Seeking to help delineate a middle ground between privacy protections and data collection, the National Institute of Standards and Technology (NIST) has published a preliminary draft of its major new set of guidelines. Called the NIST Privacy Framework: A Tool for Improving Privacy through Enterprise Risk Management, the publication has been posted in the Federal Register, and NIST is seeking comment from any and all concerned parties.
In announcing the publication, NIST noted that it’s based on almost a year of “extensive public conversations,” and explained that many industry stakeholders had asked the standards body to align the Privacy Framework with its already issued Cybersecurity Framework. NIST has taken these suggestions to heart, and says that the two Frameworks are aligned “both structurally and conceptually, and they are designed to be used together.”

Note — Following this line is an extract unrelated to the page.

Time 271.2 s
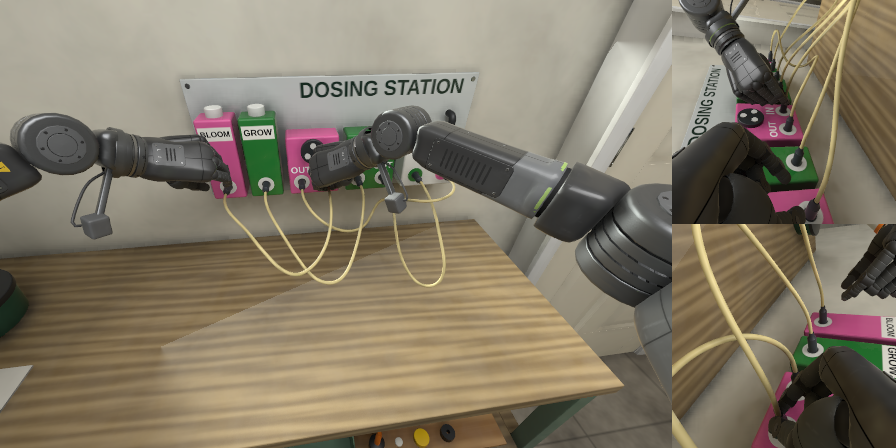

Like the Cybersecurity Framework, the new Privacy Framework is built around three key parts. The “Core” lays out a set of potential privacy protection activities an organization can undertake and prompts its management to establish their goals, while the “Profiles” section is designed to help organizations determine which activities they should pursue to meet their goals; finally, the “Implementation Tiers” section is aimed at helping organizations to figure out what kinds of resources they really need to invest in managing privacy risks, bearing in mind that a small company won’t necessarily need to spend the kind of money that, say, Facebook ought to put into privacy protections.
NIST is currently inviting public comments on its draft Privacy Framework, with the window to remain open until 5:00pm EDT on October 24th. From there, the organization is hoping to have version 1.0 of the Framework published by the end of this year.